Walter Bright wrote:
Nick Sabalausky wrote:
Provided that they aren't as crappy as the ones in C, bitfields can be immensely useful for anything really low-level, like embedded systems, drivers, firmware, or packed data formats for network or file I/O (ie, "systems programming" stuff). Anything higher-level then that, though, and their usefulness certainly does seem to diminish.

I've written a lot of bit twiddling code. Bitfields are not immensely useful. They're at best a trivial convenience, and often result in poor code generation as compared with using bit masking operations.

Bit fields are much less useful than they once were...because there's less need to pack storage tightly. The times I've really wanted to use named bit fields was when I was packing numbers into a word for export (usually to disk), or reading conversely. They were, indeed, only a convenience...but they were a significant convenience. I suppose that such occasions still arise when one is interacting with foreign code.

But I don't like the syntax that D choose for this feature. (See my suggestions earlier in this thread as to what I would consider an improvement.)

I'm much more interested in the general comments about what constitutes good syntax than in the specific commentary around bitfields.

Perhaps there just *ISN'T* a good way to do templates & mixins. The syntaxes that I have encountered previously, including D's, have caused me to avoid all but the simplest cases of using them. I admit that they appear quite powerful (not really using them I can't say more than that), but they're UGLY. Well, habituation can change ones aesthetic sense, so that's not really objective. They look ugly to me at the present time, as they have for the past year.

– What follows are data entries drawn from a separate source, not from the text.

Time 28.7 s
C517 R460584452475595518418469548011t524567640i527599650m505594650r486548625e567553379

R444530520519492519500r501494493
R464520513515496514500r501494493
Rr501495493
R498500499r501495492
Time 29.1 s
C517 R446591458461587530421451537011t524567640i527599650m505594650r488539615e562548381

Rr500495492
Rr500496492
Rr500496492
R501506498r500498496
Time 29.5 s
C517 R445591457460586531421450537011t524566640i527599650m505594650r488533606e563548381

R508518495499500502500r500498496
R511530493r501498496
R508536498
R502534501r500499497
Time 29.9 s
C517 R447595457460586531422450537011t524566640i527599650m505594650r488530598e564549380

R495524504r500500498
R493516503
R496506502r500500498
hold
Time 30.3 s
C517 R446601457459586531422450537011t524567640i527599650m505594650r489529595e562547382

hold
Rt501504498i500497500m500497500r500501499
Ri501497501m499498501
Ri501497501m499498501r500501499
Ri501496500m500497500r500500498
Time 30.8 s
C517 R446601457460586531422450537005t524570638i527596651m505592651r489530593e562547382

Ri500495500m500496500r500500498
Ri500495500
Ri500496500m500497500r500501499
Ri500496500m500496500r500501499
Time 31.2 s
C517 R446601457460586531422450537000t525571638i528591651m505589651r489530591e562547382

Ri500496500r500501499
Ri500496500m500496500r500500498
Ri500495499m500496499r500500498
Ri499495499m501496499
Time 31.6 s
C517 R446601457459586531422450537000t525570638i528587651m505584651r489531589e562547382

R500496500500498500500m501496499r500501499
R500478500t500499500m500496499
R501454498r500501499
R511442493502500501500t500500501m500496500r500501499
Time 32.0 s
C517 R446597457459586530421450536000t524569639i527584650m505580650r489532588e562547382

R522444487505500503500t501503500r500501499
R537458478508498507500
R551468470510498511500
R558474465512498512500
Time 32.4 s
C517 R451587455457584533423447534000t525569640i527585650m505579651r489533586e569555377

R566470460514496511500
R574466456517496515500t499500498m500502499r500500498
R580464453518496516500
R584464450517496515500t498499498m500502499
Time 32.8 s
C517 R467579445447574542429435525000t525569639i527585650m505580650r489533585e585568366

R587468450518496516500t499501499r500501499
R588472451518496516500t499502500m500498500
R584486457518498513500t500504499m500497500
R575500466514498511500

An additional problem is that generics are crippled when one of the basic types is desired as a parameter. Say you want a tree with keys sorted by uint. It should be possible to just write a generic sorted tree and specify the key. But Objects and ints have incompatible comparison mechanisms. The obvious fix to this would be to have the basic types all respond to, e.g., opCmp. Apparently, however, this would have significant costs. But the lack of this kind of mechanism renders templates significantly less useful to me than they would otherwise be.

As always, these are relatively trivial problems. The major problem is the lack of libraries, and there doesn't seem to be any way around that except time. But the division between tango and phobos isn't making solving that any easier. (I'm afraid that I can't bring myself to trust tangobos. It always seems to be mentioned with a "you can use this until you really convert to tango" kind of comment.)